Questa frammentazione degli strumenti non è solo inefficiente, ma anche rischiosa. Più l'ambiente è complesso, più la configurazione diventa fragile. I piccoli problemi si accumulano. L'inserimento di nuovi DBA è lento e soggetto a errori. I DBA senior dedicano il loro tempo a risolvere problemi anziché migliorare le prestazioni o a promuovere la strategia.

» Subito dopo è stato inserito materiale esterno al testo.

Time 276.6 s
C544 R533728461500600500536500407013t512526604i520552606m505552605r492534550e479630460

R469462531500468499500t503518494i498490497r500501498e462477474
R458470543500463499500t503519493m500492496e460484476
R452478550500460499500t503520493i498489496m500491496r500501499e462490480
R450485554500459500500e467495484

"Non si tratta solo del tempo necessario per riparare qualcosa. È il tempo necessario per capire cosa guardare per prima cosa", ha detto un rispondente senior del sondaggio DBA.
Sebbene la frammentazione non sia una novità, le realtà odierne hanno reso il problema urgente. Gli ambienti di database, come IBM Db2, non sono più confinati a server centralizzati on-premise. Le architetture cloud e ibride aggiungono livelli di complessità. Allo stesso tempo, l'espansione dei workload aumenta il potenziale di colli di bottiglia e anomalie nelle prestazioni. I requisiti di sicurezza, conformità e tempo di attività si sono intensificati, lasciando ancora meno spazio alla gestione reattiva.

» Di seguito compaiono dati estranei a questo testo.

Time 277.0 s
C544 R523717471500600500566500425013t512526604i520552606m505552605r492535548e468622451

Fondamentalmente, i ruoli dei DBA stanno evolvendo. I team devono ottenere di più con meno risorse e spostare la loro attenzione dalle operazioni tattiche alla supervisione strategica.

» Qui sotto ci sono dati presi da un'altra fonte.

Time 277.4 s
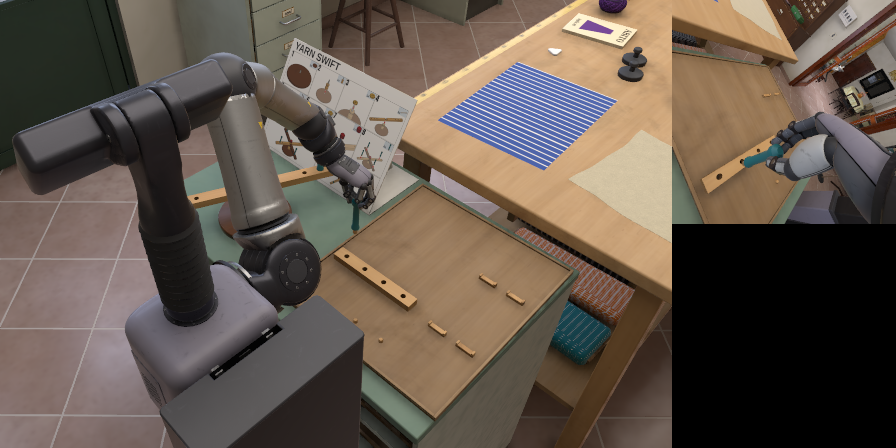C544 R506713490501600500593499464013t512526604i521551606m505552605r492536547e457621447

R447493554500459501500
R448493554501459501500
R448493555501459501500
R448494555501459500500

L'AI generativa ha aperto le porte a un nuovo tipo di strumento, ma siamo chiari: avere un modello linguistico di grandi dimensioni (LLM) non è sufficiente per essere utile. L'AI diventa preziosa nella gestione dei database quando è profondamente radicata nel contesto: la logica degli interni di Db2, i modelli di utilizzo storici, le metriche in tempo reale e le realtà quotidiane dei workflow dei DBA. Senza queste informazioni, un LLM è solo un'altra distrazione, che produce suggerimenti vaghi, risposte errate o, peggio, raccomandazioni rischiose.
Queste limitazioni significano che gli strumenti di AI per DBA devono essere più di un semplice chatbot. Gli esperti che conoscono a fondo i workflow di Db2 e dei DBA devono creare e mettere a punto con attenzione gli strumenti di AI per renderli efficaci.
In un recente sondaggio1, oltre 30 amministratori senior di Db2 hanno evidenziato le loro principali priorità di assistenza basate su AI. Le loro risposte sono state chiare e coerenti:
I DBA non hanno chiesto un'AI generica: hanno chiesto strumenti che li aiutino a fare esattamente ciò che già fanno, più velocemente e con maggiore sicurezza.
Se fatta nel modo giusto, l'AI non sostituisce il giudizio del DBA, ma lo amplia, facendo risparmiare tempo e migliorando l'accuratezza. Se fatta male, è solo un altro livello da debuggere.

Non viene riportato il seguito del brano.